WHAT HATH GOD WROUGHT: The Transformation of America, 1815-1848 by Daniel Walker Howe.  I had been influenced by Arthur Schlesinger Jr.’s The Age of Jackson, which presented Andrew Jackson as a defender of democracy against a financial oligarchy, and the Democratic Party as a coalition of all those whose interests ran counter to big business.  This is not completely wrong, but it is not the whole story.  Daniel Walker Howe showed how Jackson’s actions as an Indian fighter and President opened up new frontiers for cotton-growing and slavery, and how the Democratic Party of that era was united by the principal of equality for all white males.  Howe did a good job of showing how people of color, women and immigrants influenced American society of that era; they were not mere spectators to the activities of native-born white males, and recognition of their role is necessary to understanding of history.

RECONSTRUCTION: America’s Unfinished Revolution, 1863-1867 by Eric Foner.  I was taught as a boy that the Reconstruction was a tragic era, in which vengeful Republicans imposed the rule of ignorant black people and opportunist carpetbaggers on the oppressed white people of the South.  Eric Foner showed that Reconstruction accomplished good things and might have accomplished more, if Democrats has not reestablished white rule through a combination of political organization and terrorism.

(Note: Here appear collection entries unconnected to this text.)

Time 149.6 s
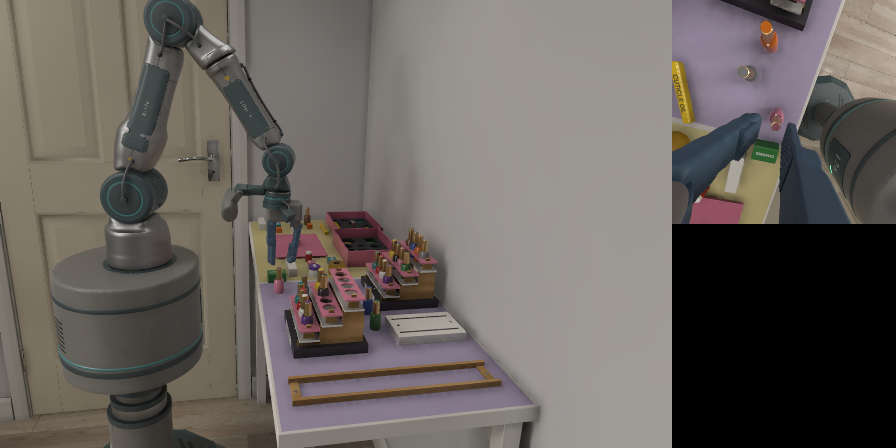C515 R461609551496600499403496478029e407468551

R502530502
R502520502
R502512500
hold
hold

SUNDOWN TOWNS: A Hidden Dimension of American Racism by James W. Loewen.  Starting in 1890 and continuing for decades, there was an ethnic cleansing of black people from small American towns in the North—a fact that escaped the notice of American historians until James Loewen made this study.   Democratic Party leaders played an important role in making communities all-white by means of the law, harassment, race riots and even murder.